It’s been a little while since I last blogged – I guess I should have expected that after the baby came home!
One of the first weird questions we ran into after the baby came home from the hospital was whether or not I could do treatments in the same room as him. I, of course, sent out portal messages to the CF clinic, but I also asked some friends with CF and the CF Twitter community how they handle it, too. It shouldn’t shock anyone that I got conflicting advice.
One mother with CF told me absolutely not, while another said when her baby was just a newborn, she put a fan on and blew the air in the room away from her and her newborn. The one caveat the second mother expressed was that she never did her antibiotic in the same room as the baby. She followed this routine until the baby was well into infancy.
A mom (who doesn’t have CF), but has two young kids, one with CF and one without, responded and said that they allow her CF daughter to do treatments around the other young child, except for the antibiotic.
The one commonality – the antibiotic – confirmed my hunch. Exposing people to antibiotics when they don’t truly need them opens a whole can of worms.
My CF doctor eventually responded to the portal message and said that I shouldn’t be doing my treatments, especially the antibiotic, around my newborn while he is so young, but as he ages, I could eventually bring him into the same room when I’m not on an antibiotic.
For the record, a CF physician also responded to me on Twitter and said something very similar. The baby’s pediatrician also offered similar advice.
The real fear, wasn’t however, the non-antibiotic medications, but instead the aerosolized droplets that could be carrying viruses or other harmful particles for such little, little kids. When children are in the newborn phase before their immune system has a chance to mature, viruses can be big trouble.
The point was noted, and ever since, we have kept the baby out of the room while I nebulize my medications, though, I’m looking forward to when the little man can sit with me while I do my treatments. From what I’ve heard, the Vest is an excellent white noise machine that should put him right to sleep!
This little journey has brought new meeting to my off-antibiotic months. Although, Trikafta has seriously reduced my treatment burden (anywhere from 40-60% depending on what is counted), I still do my treatments twice a day. I had pretty serious existing lung damage before starting Trikafta complete with multidrug resistant pseudomonas, so I suspect treatments will always be part of my life in some way or another. Getting a cumulative hour back in my day, though, feels amazing.

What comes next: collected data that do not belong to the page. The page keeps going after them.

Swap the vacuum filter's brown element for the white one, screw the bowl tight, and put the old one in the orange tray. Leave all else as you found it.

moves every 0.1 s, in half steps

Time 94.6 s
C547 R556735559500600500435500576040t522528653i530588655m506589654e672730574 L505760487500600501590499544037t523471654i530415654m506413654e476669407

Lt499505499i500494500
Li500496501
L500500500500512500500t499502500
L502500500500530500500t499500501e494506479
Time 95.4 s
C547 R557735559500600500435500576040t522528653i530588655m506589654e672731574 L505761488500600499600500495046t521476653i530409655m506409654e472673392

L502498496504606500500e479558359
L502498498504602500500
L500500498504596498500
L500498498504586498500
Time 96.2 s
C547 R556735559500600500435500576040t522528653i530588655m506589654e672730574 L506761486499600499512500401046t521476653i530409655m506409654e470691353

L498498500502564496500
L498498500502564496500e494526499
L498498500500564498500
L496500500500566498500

One major win that I have had is that I no longer continuously cycle antibiotics. I don’t, for example, cycle Tobi and colistin from month to month. These days, I’m on colistin for one month, off for two months, and then back to colistin to reset the cycle in perpetuity. Those two antibiotic-free months feel like a godsend, especially when I look back at the amount of time, I used to spend inhaling antibiotics, which always felt like the longest parts of my treatment sessions.

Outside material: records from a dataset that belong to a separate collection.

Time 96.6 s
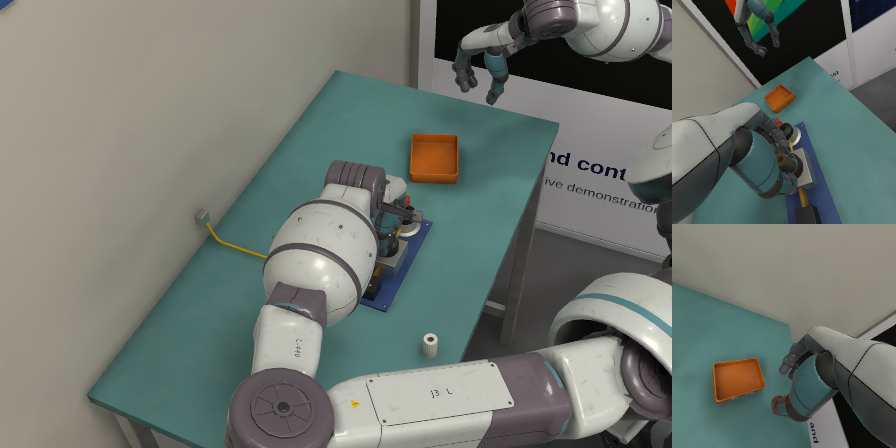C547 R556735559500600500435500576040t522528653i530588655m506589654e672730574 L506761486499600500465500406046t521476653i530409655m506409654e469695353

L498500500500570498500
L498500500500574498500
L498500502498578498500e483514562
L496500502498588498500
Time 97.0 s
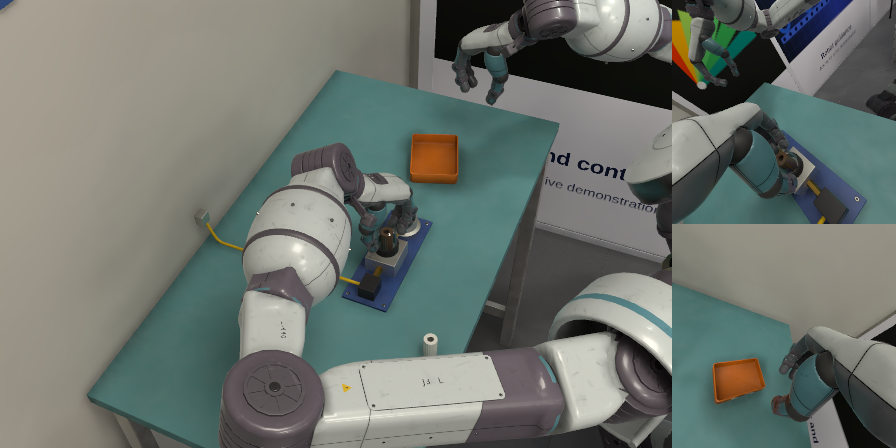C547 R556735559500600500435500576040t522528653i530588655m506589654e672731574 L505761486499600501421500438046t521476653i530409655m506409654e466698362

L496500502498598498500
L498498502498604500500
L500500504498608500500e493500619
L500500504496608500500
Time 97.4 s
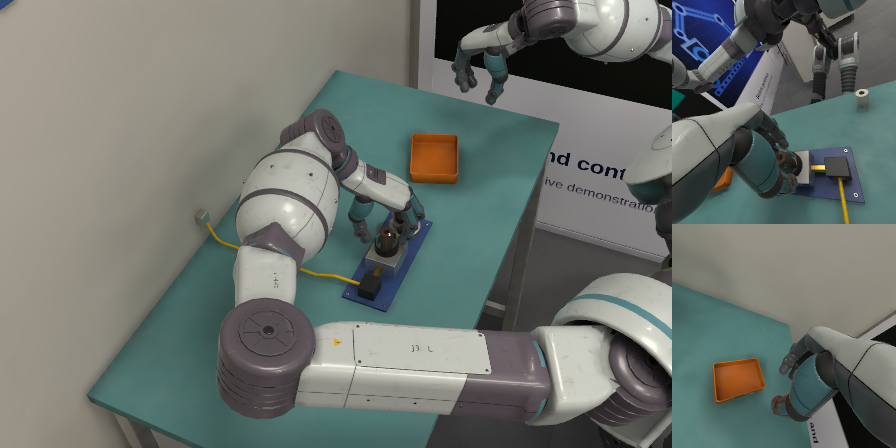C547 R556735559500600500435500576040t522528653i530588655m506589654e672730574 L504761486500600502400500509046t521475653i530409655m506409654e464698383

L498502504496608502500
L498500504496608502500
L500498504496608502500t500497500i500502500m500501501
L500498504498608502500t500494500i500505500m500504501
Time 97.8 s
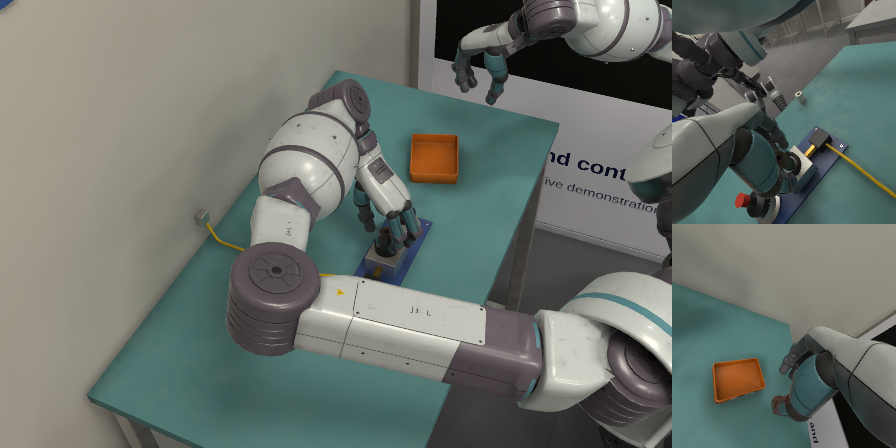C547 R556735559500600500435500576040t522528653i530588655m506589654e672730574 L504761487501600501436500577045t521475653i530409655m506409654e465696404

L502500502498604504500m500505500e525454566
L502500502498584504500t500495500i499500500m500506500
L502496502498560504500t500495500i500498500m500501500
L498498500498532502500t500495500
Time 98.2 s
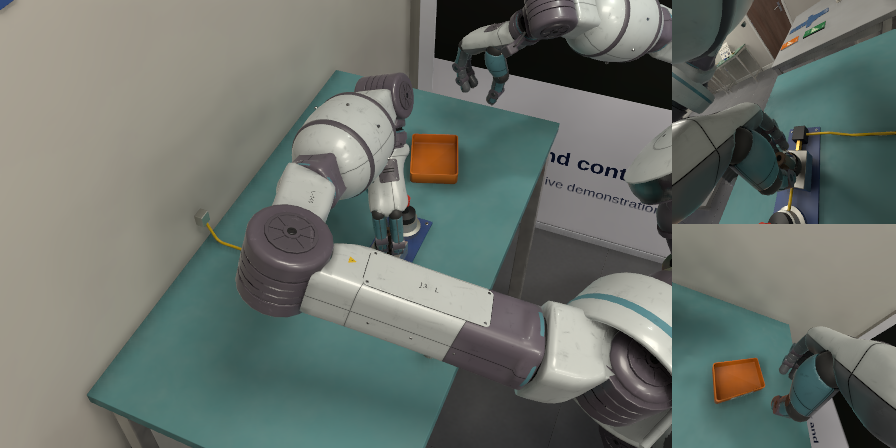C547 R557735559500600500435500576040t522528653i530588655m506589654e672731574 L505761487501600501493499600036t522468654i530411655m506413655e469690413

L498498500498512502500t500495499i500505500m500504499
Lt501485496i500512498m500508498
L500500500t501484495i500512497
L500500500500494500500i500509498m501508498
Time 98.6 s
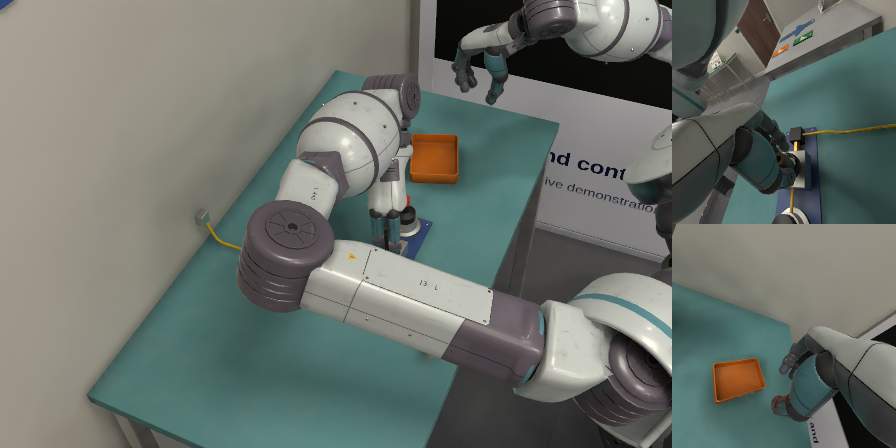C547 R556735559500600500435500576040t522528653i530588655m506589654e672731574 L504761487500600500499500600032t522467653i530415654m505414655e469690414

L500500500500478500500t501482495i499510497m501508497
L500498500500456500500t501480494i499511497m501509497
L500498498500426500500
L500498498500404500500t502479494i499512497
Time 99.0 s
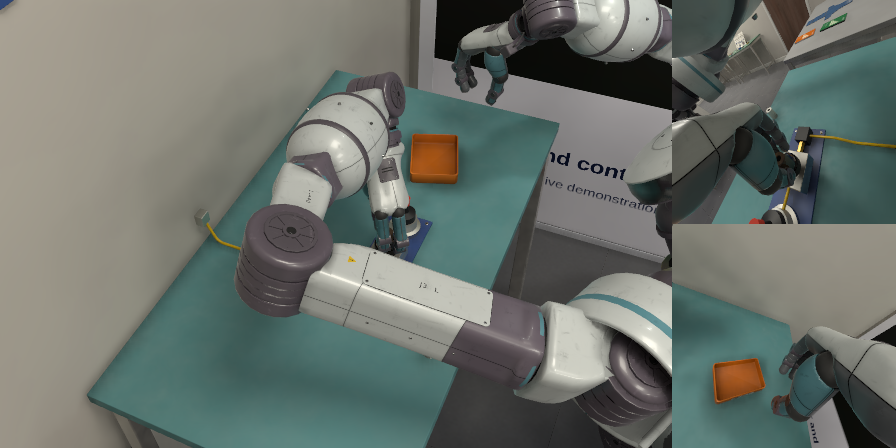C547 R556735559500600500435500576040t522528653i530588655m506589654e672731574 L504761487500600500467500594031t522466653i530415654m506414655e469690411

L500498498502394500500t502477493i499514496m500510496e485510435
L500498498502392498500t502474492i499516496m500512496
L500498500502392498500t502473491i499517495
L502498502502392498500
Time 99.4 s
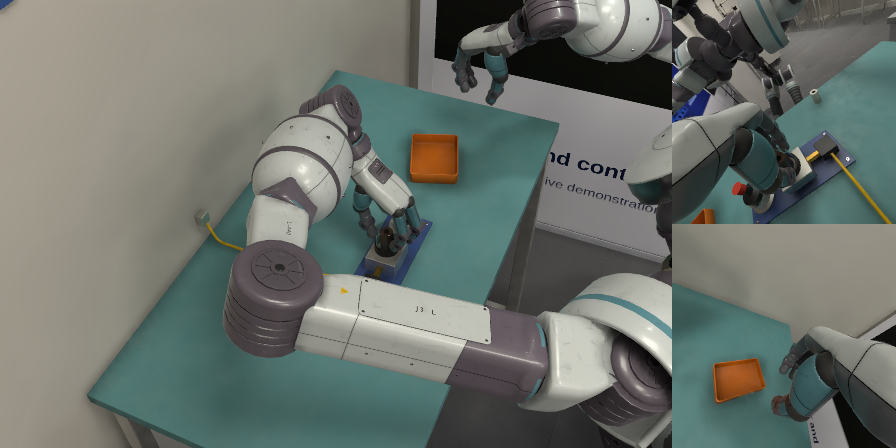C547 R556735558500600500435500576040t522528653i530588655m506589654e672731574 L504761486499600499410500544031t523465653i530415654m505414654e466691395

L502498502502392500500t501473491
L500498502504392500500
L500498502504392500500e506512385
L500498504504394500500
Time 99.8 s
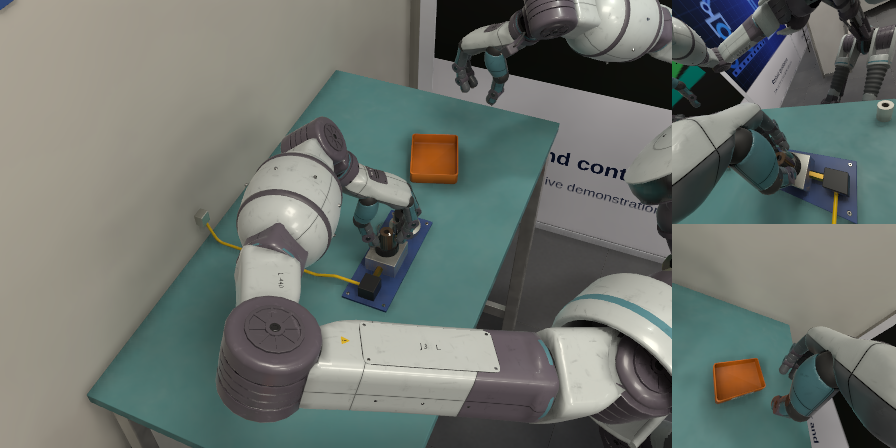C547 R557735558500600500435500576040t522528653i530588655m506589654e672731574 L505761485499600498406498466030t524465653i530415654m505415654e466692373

My off months feel truly liberating.
As it turns out, though, those off months feel especially liberating now that we no longer need to be hypervigilant around the baby while I’m doing my treatments, and that’s the real win. It’s no longer only the 30 additional minutes I get in my day, but it’s also the coming prospect of getting a new treatment buddy when he’s old enough to sit with me and do treatments.
Of course, there are other wins like needing to sterilize two fewer neb cups per day… that’s always amazing.